Il n’en demeure pas moins que votre initiative appelle plusieurs remarques de notre part. Nous considérons que l’enjeu principal du combat contre les produits nocifs pour la santé en matière agricole est de trouver le juste équilibre entre protection de la santé publique, obligation écologique et maintien d’un rendement agricole suffisant pour garantir à la France, et aux agricultures, une indépendance alimentaire pérenne ainsi qu’une économie agricole viable.
À ce titre, l’innovation et la recherche doivent être privilégiées pour trouver des solutions alternatives. Nous avons donc regretté que la loi d’avenir agricole adoptée la semaine dernière en première lecture n’ait pas mis pas suffisamment l’accent sur ces deux enjeux majeurs pour faire évoluer les pratiques dans l’agriculture.
Il est également regrettable qu’aucun élément ne permette d’appréhender l’impact économique de votre proposition de loi, notamment sur la recherche et développement des fabricants à qui l’on demande par ailleurs de trouver des solutions alternatives efficaces et compétitives.
Cette question n’est pas neutre car certains professionnels estiment à 12 000 le nombre d’emplois directs et indirects touchés par votre proposition. Nous tenons aussi à souligner que de nombreuses dispositions de ce texte relèvent de la réglementation européenne et du pouvoir réglementaire français, et non du Parlement français.

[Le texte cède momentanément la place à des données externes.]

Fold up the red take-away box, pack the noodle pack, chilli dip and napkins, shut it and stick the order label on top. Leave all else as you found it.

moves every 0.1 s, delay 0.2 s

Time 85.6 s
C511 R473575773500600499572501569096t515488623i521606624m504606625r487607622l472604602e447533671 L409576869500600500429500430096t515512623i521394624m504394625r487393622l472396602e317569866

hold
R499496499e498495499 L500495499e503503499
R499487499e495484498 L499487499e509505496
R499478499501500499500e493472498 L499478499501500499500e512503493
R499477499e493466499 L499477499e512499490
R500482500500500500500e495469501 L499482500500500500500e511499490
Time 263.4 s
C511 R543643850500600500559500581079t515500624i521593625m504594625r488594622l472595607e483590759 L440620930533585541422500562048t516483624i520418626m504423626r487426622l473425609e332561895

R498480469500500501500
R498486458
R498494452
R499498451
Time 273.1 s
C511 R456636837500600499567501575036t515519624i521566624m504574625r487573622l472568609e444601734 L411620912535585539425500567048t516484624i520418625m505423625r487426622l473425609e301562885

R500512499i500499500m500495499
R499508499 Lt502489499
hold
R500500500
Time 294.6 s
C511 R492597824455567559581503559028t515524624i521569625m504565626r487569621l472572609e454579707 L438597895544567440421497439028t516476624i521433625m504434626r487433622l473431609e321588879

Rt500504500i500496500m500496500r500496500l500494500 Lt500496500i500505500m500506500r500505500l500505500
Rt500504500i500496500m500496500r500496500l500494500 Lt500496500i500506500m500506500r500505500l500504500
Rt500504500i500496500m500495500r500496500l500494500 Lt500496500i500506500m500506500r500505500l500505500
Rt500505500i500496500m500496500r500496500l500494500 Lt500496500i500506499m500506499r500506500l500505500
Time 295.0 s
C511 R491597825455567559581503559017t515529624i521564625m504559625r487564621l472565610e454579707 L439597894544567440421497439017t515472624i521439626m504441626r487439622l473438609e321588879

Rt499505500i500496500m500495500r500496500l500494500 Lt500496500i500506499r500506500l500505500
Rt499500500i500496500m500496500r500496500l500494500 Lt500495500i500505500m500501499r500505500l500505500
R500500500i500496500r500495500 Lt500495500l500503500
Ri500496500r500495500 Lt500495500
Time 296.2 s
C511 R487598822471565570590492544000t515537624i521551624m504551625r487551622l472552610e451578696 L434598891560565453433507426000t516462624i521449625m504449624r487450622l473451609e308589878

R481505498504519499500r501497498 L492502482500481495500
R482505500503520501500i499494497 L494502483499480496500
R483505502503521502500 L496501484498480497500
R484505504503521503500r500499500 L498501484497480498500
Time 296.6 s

L’échelle européenne nous semblerait la plus adaptée pour édicter de nouvelles obligations, afin de ne pas creuser la différence normative entre la France et les autres États membres de l’Union, différence qui porte trop souvent atteinte à notre compétitivité : dans ce domaine comme dans beaucoup d’autres, la voie de l’harmonisation européenne doit donc être privilégiée.
C’est d’autant plus important que la jurisprudence communautaire est constante s’agissant des interdictions faisant exception au principe de libre circulation des marchandises : celles-ci doivent être nécessaires et proportionnées. En l’espèce, on peut s’interroger sur la proportionnalité des interdictions prévues dans ce texte, et nous souhaiterions savoir si le Gouvernement s’est assuré de sa compatibilité avec le droit européen.
Le texte initial, trop contraignant, a opportunément été modifié lors de son examen au Sénat, et nous ne pouvons que nous féliciter de l’adoption de plusieurs amendements prévoyant notamment une exception à l’interdiction pour les produits de bio-contrôle, ainsi qu’une possibilité de dérogation en cas de danger sanitaire lié à la propagation d’organismes nuisibles.
S’agissant des dates d’application des articles 1er et 2, le choix a également été fait de les repousser respectivement à 2020 et 2022, ce qui représente des reports de deux et quatre ans par rapport à la version initiale.
C’était un aménagement nécessaire, ne serait-ce que pour faire bénéficier les personnes publiques du temps nécessaire pour former le personnel et convaincre les usagers de la nouvelle façon de concevoir l’entretien des espaces publics. Ce délai est également nécessaire à l’adaptation de la population à la nouvelle gestion des espaces verts. Cela impliquera de la pédagogie notamment de la part des élus.
Il faudra également veiller, dans les prochaines années, à ce que ces nouvelles obligations soient effectivement applicables à l’approche des échéances prévues, et adapter la législation le cas échéant.
Enfin, le rapport prévu à l’article 3 sur les freins juridiques et économiques empêchant le développement des substances et préparations alternatives aux produits chimiques de synthèse permettra d’étudier les moyens les plus efficaces et les plus sûrs de faire pénétrer sur le marché des produits de bio-contrôle ; c’est une bonne chose car il faudra assurer le développement de produits de substitution. Là encore, il sera indispensable de mener un travail d’éducation pour permettre l’aboutissement de ce projet.
En conclusion, le groupe UDI considère que cette proposition de loi répond à des enjeux environnementaux qui avaient été identifiés par la précédente majorité, mais qui nécessitent aujourd’hui une nouvelle réponse, sans doute plus forte. Ce texte y contribue, même si nous appelons le Gouvernement à poursuivre le travail d’harmonisation des règles relatives à l’encadrement des produits phytosanitaires au niveau européen.
Nous aurions également préféré que ce texte s’appuie sur un travail d’évaluation plus approfondi des outils que nous avions mis en place, ainsi que sur une étude d’impact évaluant sa faisabilité, notamment en termes de respect des délais prévus à l’article 4.
À ce titre, il est dommage que la majorité fasse ainsi le choix d’adopter ce texte encore perfectible sans la moindre modification, même si nous comprenons l’intérêt qui pourrait en être tiré à l’approche des échéances électorales.